天猛星 霹靂火秦明
開州の生まれ。元は青州慕容彦達配下の兵馬総管。狼牙棒を得意武器とし、短気で気が荒いところから霹靂火と綽名がつく。声は雷の如く聞こえると言う。
清風寨の副知寨花栄が謀反を起こし、武術の弟子である黄信が解決に出向いたが、清風山の山賊に痛めつけられたと聞き、慕容彦達から山賊討伐の要請を受け、五百の兵を率いて清風山に向かった。すぐに攻め始めたが清風山に身を置いていた宋江と花栄の知勇にことごとく大敗し自らも捕虜となる。山寨に連れられ死を覚悟したが宋江たちに暖かく迎かえ入れられた。
すべては清風寨の知寨劉高の悪巧みから始まった事だと知ると、青州府に戻り真偽を正そうとする。だが宋江たちは仲間入りを強く勧め、最終的には体格の似た手下に武具をもたせて本物を装い、青州城下を攻めさせて戻るに戻れぬ様にしむけた。そうとは知らず青州城に戻ると、裏切り者よばわりされ、すでに妻子は処刑されていた。宋江は悲惨な結果に驚き全てを打ち明けて詫びた。こうまでして自分を高く評価してくれる事に心打たれ、また、行く宛をなくした結果、清風山への仲間入りを余儀なくされる。
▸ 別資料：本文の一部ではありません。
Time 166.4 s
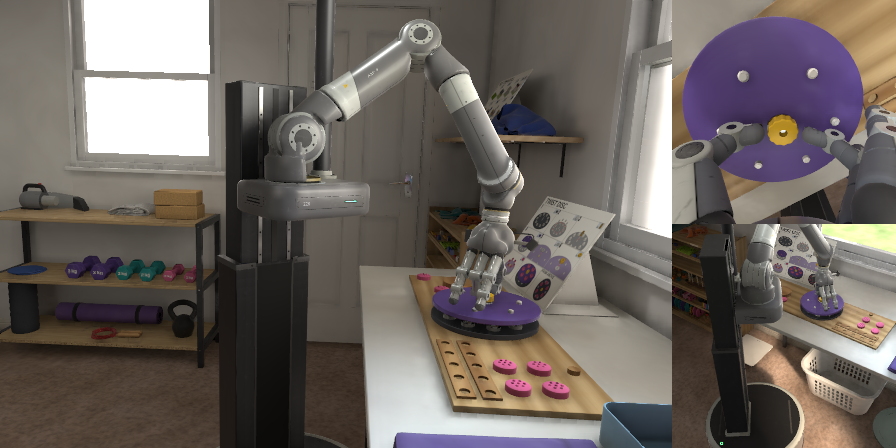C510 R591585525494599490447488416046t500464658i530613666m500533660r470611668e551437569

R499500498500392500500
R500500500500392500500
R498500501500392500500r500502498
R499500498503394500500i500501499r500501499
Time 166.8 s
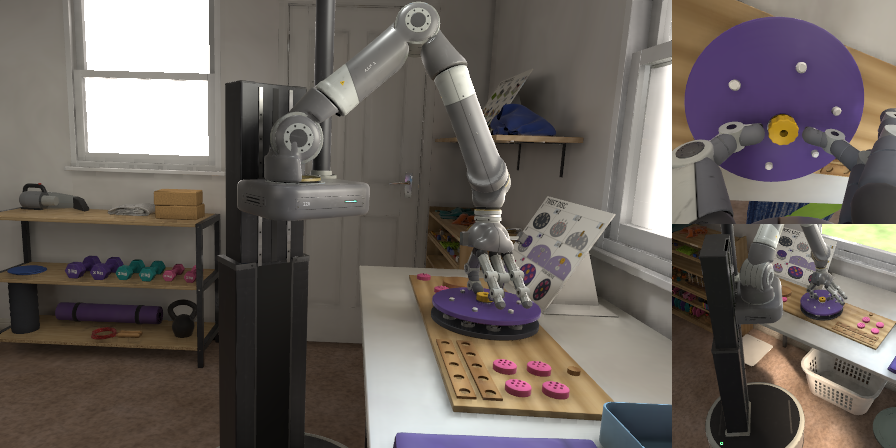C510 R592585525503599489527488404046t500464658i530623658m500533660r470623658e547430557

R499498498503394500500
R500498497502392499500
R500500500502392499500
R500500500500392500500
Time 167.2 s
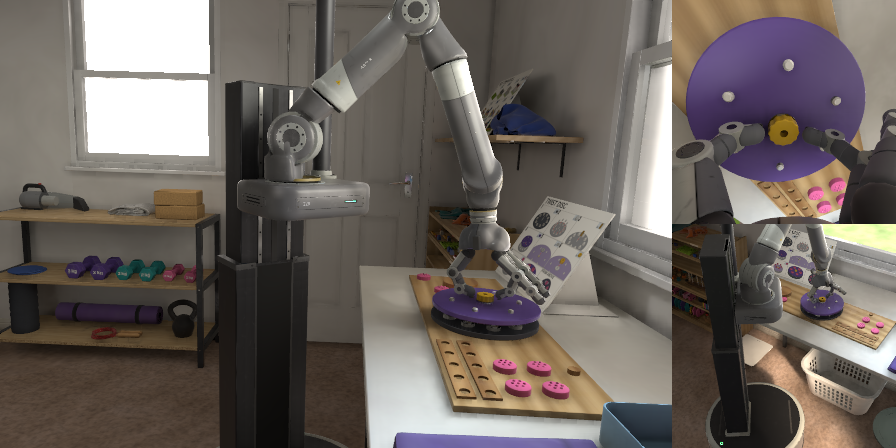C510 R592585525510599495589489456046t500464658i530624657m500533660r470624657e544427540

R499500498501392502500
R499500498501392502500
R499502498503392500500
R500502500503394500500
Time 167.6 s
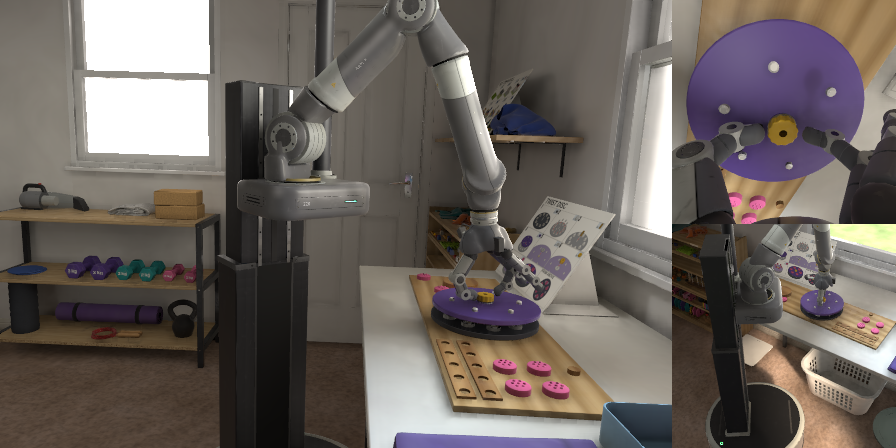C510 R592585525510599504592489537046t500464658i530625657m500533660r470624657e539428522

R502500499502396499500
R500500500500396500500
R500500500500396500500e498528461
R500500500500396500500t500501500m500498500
清風寨に籠る黄信を説得し、仲間入りさせると劉高屋敷を襲い、夫人を捕え金品を強奪し仲間入りの手土産げとした。
妻を失った悲しみにつつまれるが、宋江の勧めによって花栄の妹を新しく妻として娶った。大軍が清風山討伐に動き出したと知ると、清風山を棄て梁山泊へと仲間入りした。
入山後は、祝家荘攻めに参加し、祝竜・欒廷玉と戦うが、伏兵にあい捕虜となる。高唐州の戦いでは、一騎討ちで温文宝を討ち取る。梁山泊討伐に来た連環馬軍率いる呼延灼と戦い、青州攻めでは、慕容彦達を討ち取り、家族を殺されたうらみを晴らす。華州、北京攻めに参加。梁山泊討伐に来た関勝と戦い、曽頭市攻めでは史文恭と戦い負傷、常に前線で活躍するひとり。

第七位、梁山泊の馬軍五虎将のひとりとなり、梁山泊の南の旱寨を守備する。童貫率いる討伐軍との戦いでは、九宮八卦陣の南陣として単廷珪・魏定国を副将として一隊を率い、先陣で梁山泊軍の強さを見せつける。高俅との戦いにも参加。
遼国戦では、宋江隊に加わり檀州、薊州、幽州と進み、李集を討ちとる。兀顔光の混天象陣には一隊を率いて金星の陣と戦う。
方臘戦も宋江の隊となる。潤州、常州、秀州、睦州と進むが、敵の本拠地である清渓県で方杰・杜微との戦いによって戦死。平定後、忠武郎に封ぜられる。